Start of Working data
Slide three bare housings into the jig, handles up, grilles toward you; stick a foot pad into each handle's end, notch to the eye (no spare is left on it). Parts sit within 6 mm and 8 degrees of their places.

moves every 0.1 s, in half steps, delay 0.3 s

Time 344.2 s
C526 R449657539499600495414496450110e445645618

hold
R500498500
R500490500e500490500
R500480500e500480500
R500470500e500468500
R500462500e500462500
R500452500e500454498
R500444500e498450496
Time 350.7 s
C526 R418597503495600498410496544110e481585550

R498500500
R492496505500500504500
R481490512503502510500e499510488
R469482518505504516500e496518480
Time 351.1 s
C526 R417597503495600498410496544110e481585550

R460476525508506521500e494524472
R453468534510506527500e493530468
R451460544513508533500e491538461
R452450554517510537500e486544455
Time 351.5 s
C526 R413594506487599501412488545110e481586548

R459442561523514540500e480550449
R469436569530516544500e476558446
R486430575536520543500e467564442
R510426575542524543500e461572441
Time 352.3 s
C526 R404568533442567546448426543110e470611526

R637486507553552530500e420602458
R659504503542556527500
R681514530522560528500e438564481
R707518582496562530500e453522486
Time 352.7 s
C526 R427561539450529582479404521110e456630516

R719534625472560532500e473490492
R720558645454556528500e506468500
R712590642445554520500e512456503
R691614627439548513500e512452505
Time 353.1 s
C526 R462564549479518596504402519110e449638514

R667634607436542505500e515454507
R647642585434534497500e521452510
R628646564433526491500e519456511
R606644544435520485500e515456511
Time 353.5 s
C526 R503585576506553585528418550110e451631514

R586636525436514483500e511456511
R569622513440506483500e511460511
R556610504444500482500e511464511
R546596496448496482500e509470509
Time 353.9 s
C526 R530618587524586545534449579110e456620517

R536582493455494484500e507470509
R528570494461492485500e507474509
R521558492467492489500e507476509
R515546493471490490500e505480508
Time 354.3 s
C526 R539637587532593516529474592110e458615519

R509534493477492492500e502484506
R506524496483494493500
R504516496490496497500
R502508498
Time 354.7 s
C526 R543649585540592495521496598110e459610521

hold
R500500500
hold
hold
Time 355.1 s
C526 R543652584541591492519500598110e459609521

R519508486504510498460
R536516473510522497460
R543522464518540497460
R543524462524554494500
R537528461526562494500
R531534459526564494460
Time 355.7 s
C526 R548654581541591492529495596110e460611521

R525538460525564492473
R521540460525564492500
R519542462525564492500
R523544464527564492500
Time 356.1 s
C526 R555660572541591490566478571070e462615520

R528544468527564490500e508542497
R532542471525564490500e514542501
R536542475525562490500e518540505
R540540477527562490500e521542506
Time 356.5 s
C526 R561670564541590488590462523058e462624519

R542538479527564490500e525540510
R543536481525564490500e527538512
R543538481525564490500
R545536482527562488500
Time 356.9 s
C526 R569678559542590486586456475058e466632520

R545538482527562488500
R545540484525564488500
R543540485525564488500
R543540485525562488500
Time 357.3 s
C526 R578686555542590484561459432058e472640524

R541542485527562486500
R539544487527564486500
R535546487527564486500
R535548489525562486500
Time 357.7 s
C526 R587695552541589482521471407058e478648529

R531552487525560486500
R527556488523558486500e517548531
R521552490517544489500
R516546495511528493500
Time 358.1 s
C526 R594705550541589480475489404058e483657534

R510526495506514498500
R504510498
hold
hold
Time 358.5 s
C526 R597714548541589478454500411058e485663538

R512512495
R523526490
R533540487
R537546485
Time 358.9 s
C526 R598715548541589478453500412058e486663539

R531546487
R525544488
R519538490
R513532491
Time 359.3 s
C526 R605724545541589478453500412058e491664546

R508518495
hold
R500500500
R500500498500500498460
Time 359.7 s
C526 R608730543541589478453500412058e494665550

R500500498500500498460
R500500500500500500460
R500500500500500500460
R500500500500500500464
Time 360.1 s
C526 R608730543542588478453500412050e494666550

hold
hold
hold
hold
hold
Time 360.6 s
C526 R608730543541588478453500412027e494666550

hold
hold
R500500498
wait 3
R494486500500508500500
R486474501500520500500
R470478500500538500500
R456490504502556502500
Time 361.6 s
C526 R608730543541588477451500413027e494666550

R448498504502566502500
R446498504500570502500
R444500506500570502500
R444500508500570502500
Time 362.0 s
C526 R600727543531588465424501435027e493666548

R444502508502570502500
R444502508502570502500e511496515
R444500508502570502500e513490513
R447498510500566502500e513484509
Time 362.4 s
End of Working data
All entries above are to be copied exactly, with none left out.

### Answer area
Slide three bare housings into the jig, handles up, grilles toward you; stick a foot pad into each handle's end, notch to the eye (no spare is left on it). Parts sit within 6 mm and 8 degrees of their places.

moves every 0.1 s, in half steps, delay 0.3 s

Time 344.2 s
C526 R449657539499600495414496450110e445645618

hold
R500498500
R500490500e500490500
R500480500e500480500
R500470500e500468500
R500462500e500462500
R500452500e500454498
R500444500e498450496
Time 350.7 s
C526 R418597503495600498410496544110e481585550

R498500500
R492496505500500504500
R481490512503502510500e499510488
R469482518505504516500e496518480
Time 351.1 s
C526 R417597503495600498410496544110e481585550

R460476525508506521500e494524472
R453468534510506527500e493530468
R451460544513508533500e491538461
R452450554517510537500e486544455
Time 351.5 s
C526 R413594506487599501412488545110e481586548

R459442561523514540500e480550449
R469436569530516544500e476558446
R486430575536520543500e467564442
R510426575542524543500e461572441
Time 352.3 s
C526 R404568533442567546448426543110e470611526

R637486507553552530500e420602458
R659504503542556527500
R681514530522560528500e438564481
R707518582496562530500e453522486
Time 352.7 s
C526 R427561539450529582479404521110e456630516

R719534625472560532500e473490492
R720558645454556528500e506468500
R712590642445554520500e512456503
R691614627439548513500e512452505
Time 353.1 s
C526 R462564549479518596504402519110e449638514

R667634607436542505500e515454507
R647642585434534497500e521452510
R628646564433526491500e519456511
R606644544435520485500e515456511
Time 353.5 s
C526 R503585576506553585528418550110e451631514

R586636525436514483500e511456511
R569622513440506483500e511460511
R556610504444500482500e511464511
R546596496448496482500e509470509
Time 353.9 s
C526 R530618587524586545534449579110e456620517

R536582493455494484500e507470509
R528570494461492485500e507474509
R521558492467492489500e507476509
R515546493471490490500e505480508
Time 354.3 s
C526 R539637587532593516529474592110e458615519

R509534493477492492500e502484506
R506524496483494493500
R504516496490496497500
R502508498
Time 354.7 s
C526 R543649585540592495521496598110e459610521

hold
R500500500
hold
hold
Time 355.1 s
C526 R543652584541591492519500598110e459609521

R519508486504510498460
R536516473510522497460
R543522464518540497460
R543524462524554494500
R537528461526562494500
R531534459526564494460
Time 355.7 s
C526 R548654581541591492529495596110e460611521

R525538460525564492473
R521540460525564492500
R519542462525564492500
R523544464527564492500
Time 356.1 s
C526 R555660572541591490566478571070e462615520

R528544468527564490500e508542497
R532542471525564490500e514542501
R536542475525562490500e518540505
R540540477527562490500e521542506
Time 356.5 s
C526 R561670564541590488590462523058e462624519

R542538479527564490500e525540510
R543536481525564490500e527538512
R543538481525564490500
R545536482527562488500
Time 356.9 s
C526 R569678559542590486586456475058e466632520

R545538482527562488500
R545540484525564488500
R543540485525564488500
R543540485525562488500
Time 357.3 s
C526 R578686555542590484561459432058e472640524

R541542485527562486500
R539544487527564486500
R535546487527564486500
R535548489525562486500
Time 357.7 s
C526 R587695552541589482521471407058e478648529

R531552487525560486500
R527556488523558486500e517548531
R521552490517544489500
R516546495511528493500
Time 358.1 s
C526 R594705550541589480475489404058e483657534

R510526495506514498500
R504510498
hold
hold
Time 358.5 s
C526 R597714548541589478454500411058e485663538

R512512495
R523526490
R533540487
R537546485
Time 358.9 s
C526 R598715548541589478453500412058e486663539

R531546487
R525544488
R519538490
R513532491
Time 359.3 s
C526 R605724545541589478453500412058e491664546

R508518495
hold
R500500500
R500500498500500498460
Time 359.7 s
C526 R608730543541589478453500412058e494665550

R500500498500500498460
R500500500500500500460
R500500500500500500460
R500500500500500500464
Time 360.1 s
C526 R608730543542588478453500412050e494666550

hold
hold
hold
hold
hold
Time 360.6 s
C526 R608730543541588478453500412027e494666550

hold
hold
R500500498
wait 3
R494486500500508500500
R486474501500520500500
R470478500500538500500
R456490504502556502500
Time 361.6 s
C526 R608730543541588477451500413027e494666550

R448498504502566502500
R446498504500570502500
R444500506500570502500
R444500508500570502500
Time 362.0 s
C526 R600727543531588465424501435027e493666548

R444502508502570502500
R444502508502570502500e511496515
R444500508502570502500e513490513
R447498510500566502500e513484509
Time 362.4 s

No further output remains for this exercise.